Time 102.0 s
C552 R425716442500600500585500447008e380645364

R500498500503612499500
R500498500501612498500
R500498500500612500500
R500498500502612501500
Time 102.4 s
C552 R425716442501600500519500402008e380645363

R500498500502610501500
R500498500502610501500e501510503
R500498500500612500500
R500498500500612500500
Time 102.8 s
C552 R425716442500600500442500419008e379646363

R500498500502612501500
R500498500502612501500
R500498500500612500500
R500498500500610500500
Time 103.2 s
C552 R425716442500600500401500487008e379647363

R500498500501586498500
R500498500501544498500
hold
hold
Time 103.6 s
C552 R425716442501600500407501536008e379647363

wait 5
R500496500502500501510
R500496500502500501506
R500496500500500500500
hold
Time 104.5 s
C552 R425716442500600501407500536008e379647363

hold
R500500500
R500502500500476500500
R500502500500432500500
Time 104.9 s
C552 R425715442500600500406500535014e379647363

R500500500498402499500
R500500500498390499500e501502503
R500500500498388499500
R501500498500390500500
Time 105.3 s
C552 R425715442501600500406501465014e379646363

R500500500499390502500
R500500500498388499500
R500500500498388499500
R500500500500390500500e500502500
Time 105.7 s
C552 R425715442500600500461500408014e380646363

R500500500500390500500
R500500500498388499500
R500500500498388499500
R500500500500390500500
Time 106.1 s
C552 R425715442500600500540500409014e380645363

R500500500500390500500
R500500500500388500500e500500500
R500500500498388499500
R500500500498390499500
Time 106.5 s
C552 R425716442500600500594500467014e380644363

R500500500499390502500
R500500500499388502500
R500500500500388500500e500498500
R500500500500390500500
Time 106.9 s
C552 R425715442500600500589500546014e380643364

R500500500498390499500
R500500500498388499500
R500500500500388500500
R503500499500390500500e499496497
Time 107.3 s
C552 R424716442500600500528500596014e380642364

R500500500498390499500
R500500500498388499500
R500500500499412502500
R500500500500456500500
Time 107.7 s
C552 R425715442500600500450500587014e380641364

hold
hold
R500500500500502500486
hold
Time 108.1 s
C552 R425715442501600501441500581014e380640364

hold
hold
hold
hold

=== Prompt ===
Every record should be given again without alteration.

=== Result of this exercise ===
Time 102.0 s
C552 R425716442500600500585500447008e380645364

R500498500503612499500
R500498500501612498500
R500498500500612500500
R500498500502612501500
Time 102.4 s
C552 R425716442501600500519500402008e380645363

R500498500502610501500
R500498500502610501500e501510503
R500498500500612500500
R500498500500612500500
Time 102.8 s
C552 R425716442500600500442500419008e379646363

R500498500502612501500
R500498500502612501500
R500498500500612500500
R500498500500610500500
Time 103.2 s
C552 R425716442500600500401500487008e379647363

R500498500501586498500
R500498500501544498500
hold
hold
Time 103.6 s
C552 R425716442501600500407501536008e379647363

wait 5
R500496500502500501510
R500496500502500501506
R500496500500500500500
hold
Time 104.5 s
C552 R425716442500600501407500536008e379647363

hold
R500500500
R500502500500476500500
R500502500500432500500
Time 104.9 s
C552 R425715442500600500406500535014e379647363

R500500500498402499500
R500500500498390499500e501502503
R500500500498388499500
R501500498500390500500
Time 105.3 s
C552 R425715442501600500406501465014e379646363

R500500500499390502500
R500500500498388499500
R500500500498388499500
R500500500500390500500e500502500
Time 105.7 s
C552 R425715442500600500461500408014e380646363

R500500500500390500500
R500500500498388499500
R500500500498388499500
R500500500500390500500
Time 106.1 s
C552 R425715442500600500540500409014e380645363

R500500500500390500500
R500500500500388500500e500500500
R500500500498388499500
R500500500498390499500
Time 106.5 s
C552 R425716442500600500594500467014e380644363

R500500500499390502500
R500500500499388502500
R500500500500388500500e500498500
R500500500500390500500
Time 106.9 s
C552 R425715442500600500589500546014e380643364

R500500500498390499500
R500500500498388499500
R500500500500388500500
R503500499500390500500e499496497
Time 107.3 s
C552 R424716442500600500528500596014e380642364

R500500500498390499500
R500500500498388499500
R500500500499412502500
R500500500500456500500
Time 107.7 s
C552 R425715442500600500450500587014e380641364

hold
hold
R500500500500502500486
hold
Time 108.1 s
C552 R425715442501600501441500581014e380640364

hold
hold
hold
hold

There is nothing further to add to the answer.